Утром, отправив в Петербург нарочного офицера, Панин, всё ещё суровый, замкнутый, продолжил чтение почты, оставшейся со вчерашнего дня.
Джан-Мамбет-бей уведомлял генерала, что Едисанская и Буджакская орды благополучно переправились через Буг и теперь двигаются к Днепру. Кроме того, выполняя данное ранее обещание, орды отправили в Крым пять депутатов, которые вели переговоры с предводителями и знатными мурзами Едичкульской и Джамбуйлукской орд и убедили их отторгнуться от Порты. Депутаты привезли с собой письма от этих орд и послали их в Елизаветинскую крепость.
Панин отложил письмо бея в сторону, одной рукой полистал лежавшие перед ним бумаги, выбрал нужные письма.
Едичкульские и джамбуйлукские мурзы сообщали, что имели давнее желание отторгнуться от Порты и соединиться с другими татарскими народами.
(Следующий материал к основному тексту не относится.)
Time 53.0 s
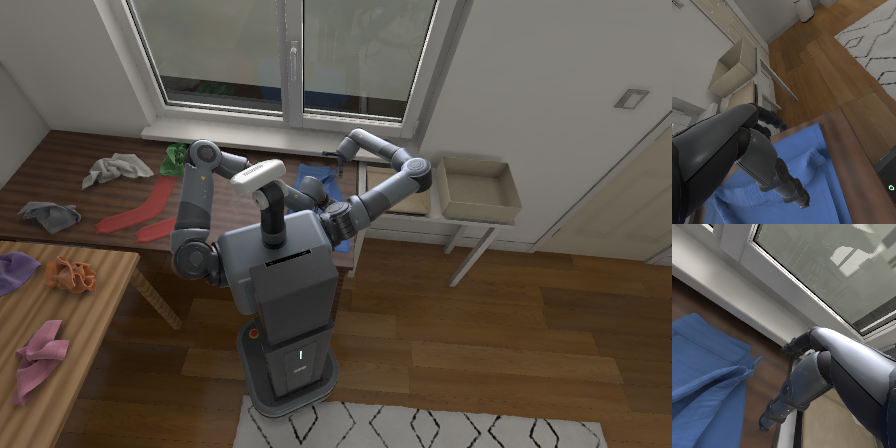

Но при этом не давали никаких клятв, подтверждавших бы верность их слов. И ничего определённого о сроках отторжения, о присылке грамот не писали.
В другом письме — от 75 знатных крымцев — также были слова о желании соединиться с ордами. Но в нём об отторжении от Порты вообще не упоминалось.
— Я сыт подобными обещаниями, — прошипел Панин, раздувая широкие ноздри. — Летом меня ими кормили хан и его сераскир, а по осени я желаю переменить яства.., Из сих посланий за ласковыми словами и заверениями я могу усмотреть только одно: они хотят и впредь оставаться под Портой... Пиши!
Панин продиктовал канцеляристу ответы на письма.
Ордынским мурзам он повелел немедленно прислать к нему полномочных депутатов из знатнейших фамилий для отправления ко двору её величества для окончательного заключения договора.
— Передашь Веселицкому, чтобы он подготовил текст присяжного листа — как мы с едисанцами делали! — и присовокупил его к этому письму, — бросил Панин канцеляристу.
Ответ крымцам был резок и категоричен. Во-первых, они должны были объявить себя отложившимися от Порты и пристать к прочим татарам для составления независимой державы. Во-вторых, при содействии российской армии выгнать из крымских крепостей все турецкие войска. Наконец, в-третьих, для обеспечения дальнейшей своей независимости — принять в Крыму часть российской пехоты, а флоту дозволить занять некоторые приморские гавани.
Требования были серьёзные, ультимативные, но полностью соответствовали политике, избранной Петербургом в отношении Крымского ханства. Более искушённый в политических делах человек, наверное, смягчил бы многие слова, изложил бы требования не столь круто. Однако Пётр Иванович не счёл нужным лебезить перед татарами, полагая, что они, напуганные победами российской армии и ослабленные уходом под покровительство империи двух орд, долго упрямиться не будут.
Вернувшись к письму Джан-Мамбет-бея, Панин сделал неожиданный ход. Похвалив ногайцев за их стремление быть вместе, он предложил вызвать из Крыма находившиеся там орды и «составить особенную от Крыма татарскую, названием ваших орд, державу». (Неожиданность заключалась в том, что известное решение Совета об отторжении Крымского ханства от Турции не предусматривало создание отдельной ногайской области).
Готовя письма к отправке, Веселицкий, знавший, разумеется, решение Совета, прочитав эти строки, счёл нужным высказать сомнение в реальности такого предложения:
— Мне думается, ваше сиятельство, что ногайцы, привыкшие всегда быть под чьим-то покровительством или чтоб ими кто-то управлял, не способны к созданию своего отдельного государства. Их бродячий образ бытия, известные раздоры между предводителями орд сильно мешают положительному решению сей задачи.
Панин внимательно перечитал письмо, подумал, но оставил его без изменения, пробурчав недовольно:
— Среди этой сволочи можно найти одного порядочного человека, пользующегося доверием и кредитом у всех орд. Ежели это сильный человек, то, получив нужную поддержку от нас, он сможет объединить орды и создать свою державу.
Веселицкий, видя настроение командующего, не посмел возражать, но укрепился во мнении, что он с умыслом нарушил решение Совета. Но вот с каким — так и не понял.
Письма были вручены ожидавшим в крепости татарским нарочным. Их под охраной проводили к границе и отпустили.
Ноябрь 1770 г.
Захар Чернышёв, сидевший на резном стуле, обитом светлым штофом, напротив Екатерины, закончил читать письмо Панина об отставке. Чуть приподнявшись, он жил бумагу на столик и, скользнув по глубокому декольте ночной сорочки, соблазнительно обнажавшему иную грудь императрицы, белой в мелких морщинках шее, остановил взгляд на пухлых губах, ожидая, что они произнесут.